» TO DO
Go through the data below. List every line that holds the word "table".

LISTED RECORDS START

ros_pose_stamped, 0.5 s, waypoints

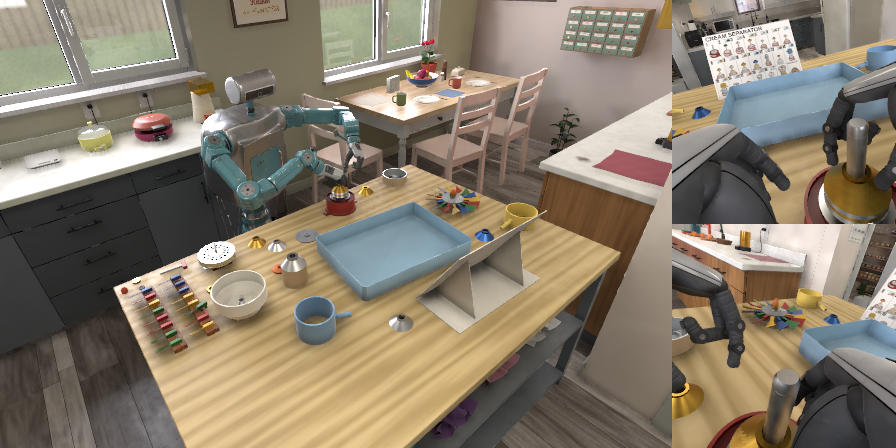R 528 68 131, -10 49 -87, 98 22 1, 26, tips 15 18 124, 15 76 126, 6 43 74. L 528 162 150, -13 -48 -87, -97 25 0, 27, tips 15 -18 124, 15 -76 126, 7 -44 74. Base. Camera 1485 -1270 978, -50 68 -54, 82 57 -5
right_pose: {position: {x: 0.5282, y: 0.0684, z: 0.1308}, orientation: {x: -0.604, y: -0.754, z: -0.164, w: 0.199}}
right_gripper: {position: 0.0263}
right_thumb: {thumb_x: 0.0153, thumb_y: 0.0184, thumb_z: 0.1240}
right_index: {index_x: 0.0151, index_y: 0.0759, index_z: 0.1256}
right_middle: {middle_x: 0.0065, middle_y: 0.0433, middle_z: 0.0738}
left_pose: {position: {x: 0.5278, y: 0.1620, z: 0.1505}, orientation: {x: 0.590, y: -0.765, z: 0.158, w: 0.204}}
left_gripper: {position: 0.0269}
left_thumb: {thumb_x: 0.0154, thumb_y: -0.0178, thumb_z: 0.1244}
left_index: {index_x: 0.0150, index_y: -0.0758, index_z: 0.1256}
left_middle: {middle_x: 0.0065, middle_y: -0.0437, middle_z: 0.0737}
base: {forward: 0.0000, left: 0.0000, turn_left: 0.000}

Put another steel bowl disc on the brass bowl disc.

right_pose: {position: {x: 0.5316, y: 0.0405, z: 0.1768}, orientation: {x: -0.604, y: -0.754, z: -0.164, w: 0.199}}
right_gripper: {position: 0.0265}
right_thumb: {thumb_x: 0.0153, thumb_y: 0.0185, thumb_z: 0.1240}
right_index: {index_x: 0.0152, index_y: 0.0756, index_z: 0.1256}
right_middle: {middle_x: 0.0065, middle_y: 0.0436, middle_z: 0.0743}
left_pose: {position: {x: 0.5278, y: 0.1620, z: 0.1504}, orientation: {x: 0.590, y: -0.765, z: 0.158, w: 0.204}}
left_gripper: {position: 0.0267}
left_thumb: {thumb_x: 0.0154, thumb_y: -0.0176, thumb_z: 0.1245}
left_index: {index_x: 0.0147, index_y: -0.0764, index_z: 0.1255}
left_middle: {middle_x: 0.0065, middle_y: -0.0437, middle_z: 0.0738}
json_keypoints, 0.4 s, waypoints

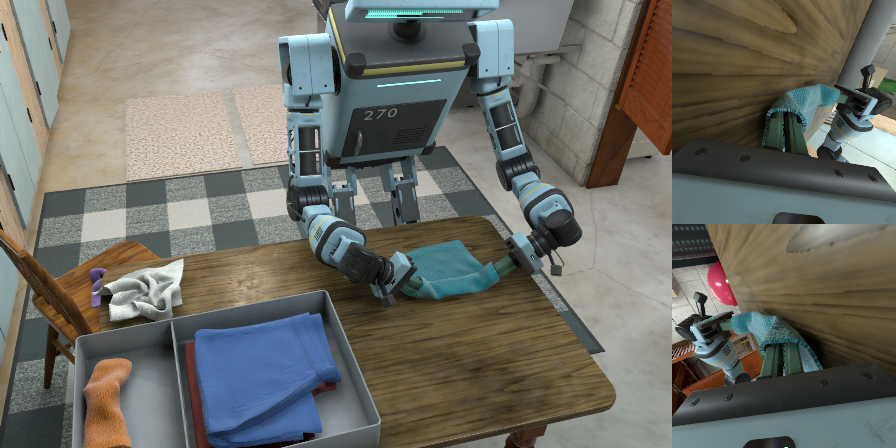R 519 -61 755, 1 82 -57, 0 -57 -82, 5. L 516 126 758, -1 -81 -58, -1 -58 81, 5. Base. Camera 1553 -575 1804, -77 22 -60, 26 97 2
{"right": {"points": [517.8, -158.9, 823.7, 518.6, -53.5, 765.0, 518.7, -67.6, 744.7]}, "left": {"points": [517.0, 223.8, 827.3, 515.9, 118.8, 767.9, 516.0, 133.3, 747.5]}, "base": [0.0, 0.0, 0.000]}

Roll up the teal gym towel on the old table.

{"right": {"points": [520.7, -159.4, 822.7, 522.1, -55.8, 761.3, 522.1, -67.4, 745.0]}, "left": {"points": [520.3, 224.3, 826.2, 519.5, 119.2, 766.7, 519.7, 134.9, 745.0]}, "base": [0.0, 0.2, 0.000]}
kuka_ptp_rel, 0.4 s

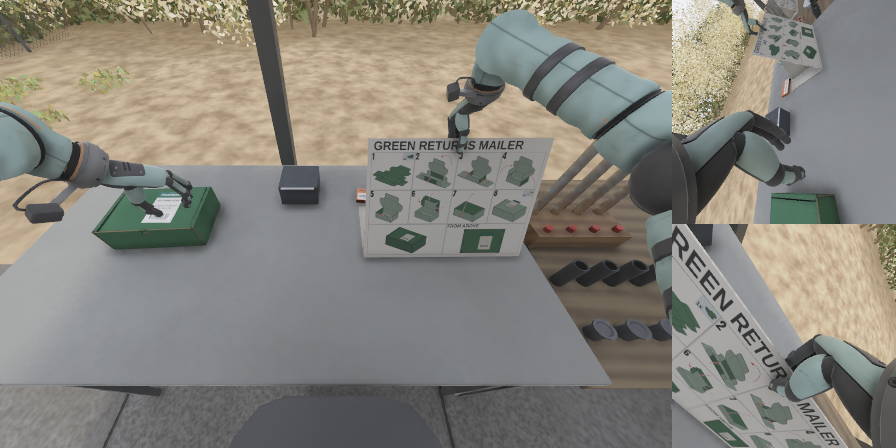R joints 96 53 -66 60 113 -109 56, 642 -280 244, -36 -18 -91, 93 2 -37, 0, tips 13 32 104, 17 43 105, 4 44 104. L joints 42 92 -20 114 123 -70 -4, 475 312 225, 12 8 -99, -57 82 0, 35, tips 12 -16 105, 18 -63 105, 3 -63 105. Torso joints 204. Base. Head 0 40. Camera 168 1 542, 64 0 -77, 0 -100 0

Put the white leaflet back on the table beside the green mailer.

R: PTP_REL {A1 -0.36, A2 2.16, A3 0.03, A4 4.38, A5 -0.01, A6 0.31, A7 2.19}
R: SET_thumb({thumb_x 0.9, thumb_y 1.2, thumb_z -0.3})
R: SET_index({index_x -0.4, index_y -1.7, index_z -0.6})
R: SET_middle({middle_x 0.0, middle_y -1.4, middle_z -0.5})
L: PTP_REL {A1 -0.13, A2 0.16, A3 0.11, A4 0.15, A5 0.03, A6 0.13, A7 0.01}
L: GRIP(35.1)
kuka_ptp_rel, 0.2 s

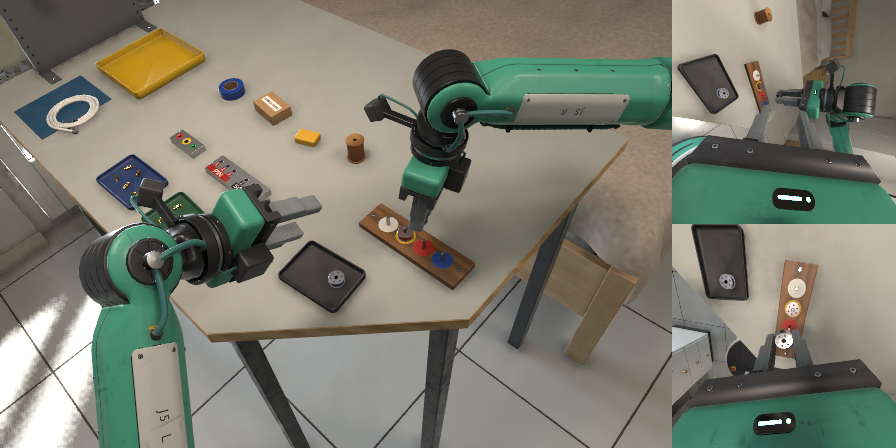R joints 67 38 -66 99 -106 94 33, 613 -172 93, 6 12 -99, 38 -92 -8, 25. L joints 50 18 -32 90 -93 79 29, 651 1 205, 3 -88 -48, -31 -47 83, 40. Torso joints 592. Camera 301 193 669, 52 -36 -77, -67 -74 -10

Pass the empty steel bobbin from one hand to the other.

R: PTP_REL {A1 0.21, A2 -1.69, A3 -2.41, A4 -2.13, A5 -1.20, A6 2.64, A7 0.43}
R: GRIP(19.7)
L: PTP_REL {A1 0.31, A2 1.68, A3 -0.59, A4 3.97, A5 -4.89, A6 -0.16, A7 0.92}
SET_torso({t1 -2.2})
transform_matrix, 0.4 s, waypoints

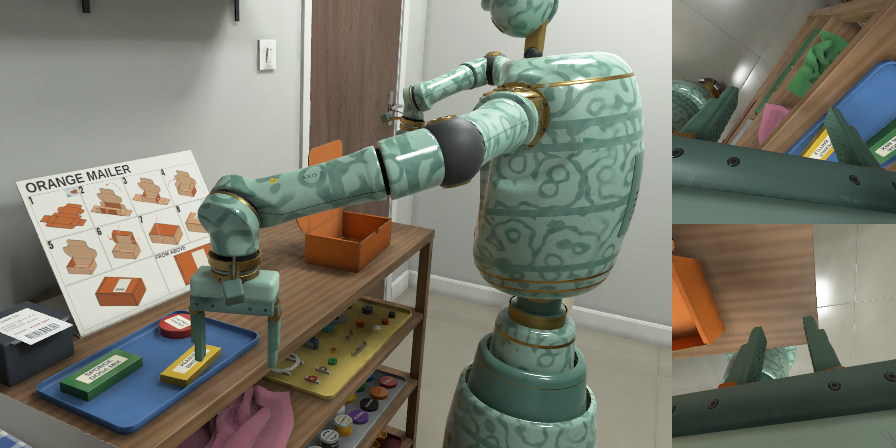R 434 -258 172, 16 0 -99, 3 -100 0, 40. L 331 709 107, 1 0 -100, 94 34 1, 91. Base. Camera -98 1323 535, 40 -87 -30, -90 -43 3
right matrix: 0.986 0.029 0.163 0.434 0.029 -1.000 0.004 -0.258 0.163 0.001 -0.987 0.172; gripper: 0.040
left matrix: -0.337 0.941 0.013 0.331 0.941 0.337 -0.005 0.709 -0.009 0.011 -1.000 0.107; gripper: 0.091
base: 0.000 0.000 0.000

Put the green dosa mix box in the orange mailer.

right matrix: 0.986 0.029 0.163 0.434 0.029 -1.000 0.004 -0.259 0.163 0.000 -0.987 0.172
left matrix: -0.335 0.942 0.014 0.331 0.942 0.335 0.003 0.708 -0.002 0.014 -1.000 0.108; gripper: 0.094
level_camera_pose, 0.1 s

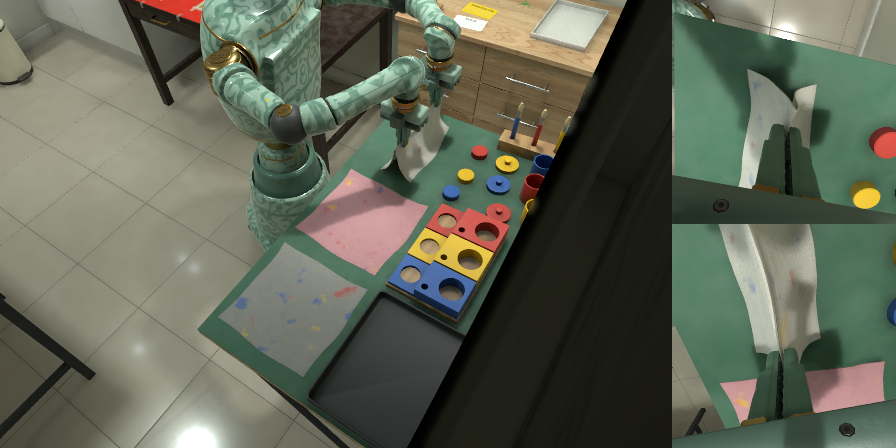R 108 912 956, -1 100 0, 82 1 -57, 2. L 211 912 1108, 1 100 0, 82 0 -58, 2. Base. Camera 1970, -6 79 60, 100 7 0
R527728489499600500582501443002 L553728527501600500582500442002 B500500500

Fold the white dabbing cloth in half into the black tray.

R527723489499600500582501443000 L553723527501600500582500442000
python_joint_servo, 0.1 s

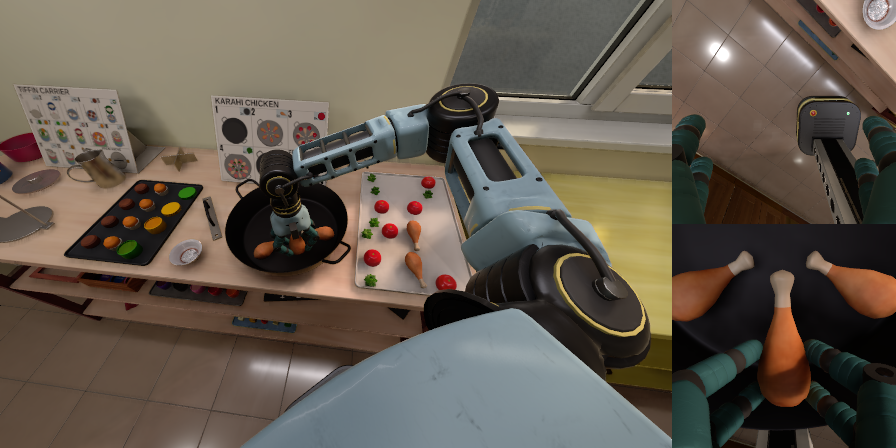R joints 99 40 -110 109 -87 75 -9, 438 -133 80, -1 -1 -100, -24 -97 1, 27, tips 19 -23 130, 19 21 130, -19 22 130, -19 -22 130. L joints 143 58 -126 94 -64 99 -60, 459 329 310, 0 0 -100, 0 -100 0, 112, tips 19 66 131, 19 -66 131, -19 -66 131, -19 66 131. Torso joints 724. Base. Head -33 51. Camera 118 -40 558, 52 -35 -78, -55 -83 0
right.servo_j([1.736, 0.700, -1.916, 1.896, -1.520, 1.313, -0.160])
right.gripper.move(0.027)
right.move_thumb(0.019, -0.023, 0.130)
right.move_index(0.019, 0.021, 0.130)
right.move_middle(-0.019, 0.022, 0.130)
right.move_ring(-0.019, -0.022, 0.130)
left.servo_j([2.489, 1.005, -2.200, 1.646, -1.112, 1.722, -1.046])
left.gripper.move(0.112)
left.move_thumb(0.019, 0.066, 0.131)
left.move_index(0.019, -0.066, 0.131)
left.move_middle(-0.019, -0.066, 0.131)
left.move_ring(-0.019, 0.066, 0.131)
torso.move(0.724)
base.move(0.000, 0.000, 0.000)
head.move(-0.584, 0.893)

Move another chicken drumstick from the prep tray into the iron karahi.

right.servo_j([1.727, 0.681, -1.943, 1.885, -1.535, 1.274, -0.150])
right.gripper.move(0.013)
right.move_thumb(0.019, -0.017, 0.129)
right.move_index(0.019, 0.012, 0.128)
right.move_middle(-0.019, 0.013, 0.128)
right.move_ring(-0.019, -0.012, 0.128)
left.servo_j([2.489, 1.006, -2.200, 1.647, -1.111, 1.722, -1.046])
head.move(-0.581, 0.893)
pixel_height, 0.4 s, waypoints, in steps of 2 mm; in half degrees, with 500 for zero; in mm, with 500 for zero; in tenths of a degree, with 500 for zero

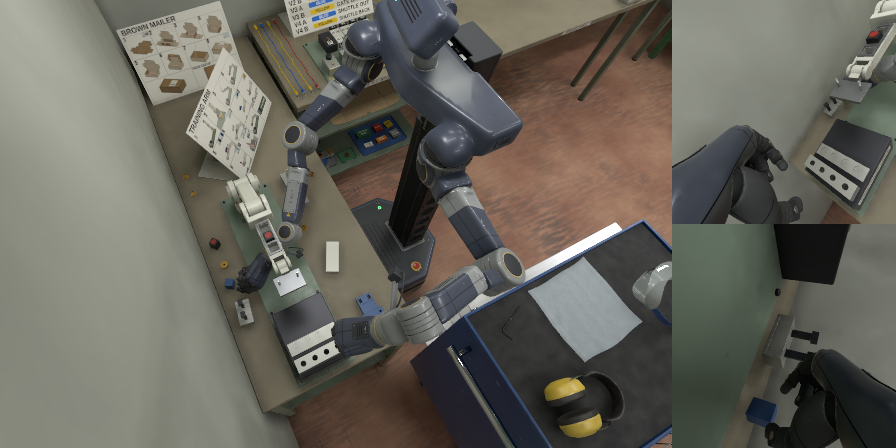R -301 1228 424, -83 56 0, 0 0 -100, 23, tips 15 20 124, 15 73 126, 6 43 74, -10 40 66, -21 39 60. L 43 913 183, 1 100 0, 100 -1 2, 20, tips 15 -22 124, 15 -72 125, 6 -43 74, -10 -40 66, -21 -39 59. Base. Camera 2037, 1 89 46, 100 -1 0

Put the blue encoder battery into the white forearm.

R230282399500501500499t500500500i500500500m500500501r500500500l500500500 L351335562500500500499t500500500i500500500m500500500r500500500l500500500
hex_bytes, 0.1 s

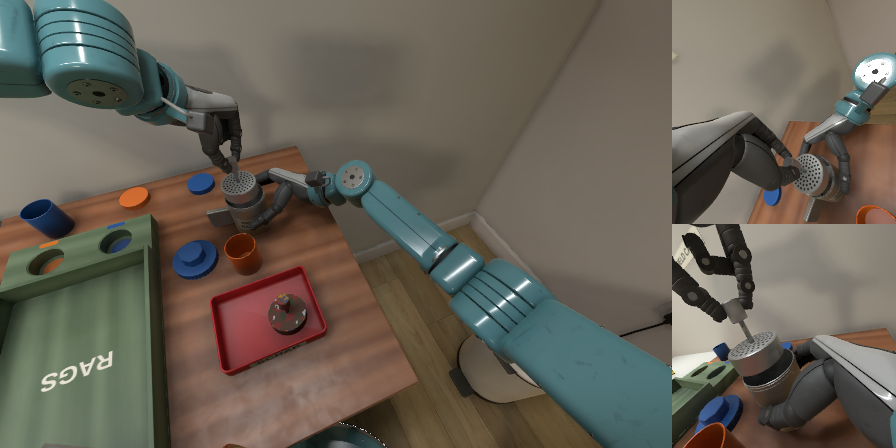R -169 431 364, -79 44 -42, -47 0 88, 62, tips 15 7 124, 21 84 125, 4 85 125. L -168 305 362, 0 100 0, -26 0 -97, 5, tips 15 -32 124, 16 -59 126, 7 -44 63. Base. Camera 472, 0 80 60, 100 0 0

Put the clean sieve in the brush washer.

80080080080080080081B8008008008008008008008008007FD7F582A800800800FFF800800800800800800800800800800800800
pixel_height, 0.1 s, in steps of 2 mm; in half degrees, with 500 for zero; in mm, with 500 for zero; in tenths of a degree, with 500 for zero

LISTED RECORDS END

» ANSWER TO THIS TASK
Roll up the teal gym towel on the old table.
Put the white leaflet back on the table beside the green mailer.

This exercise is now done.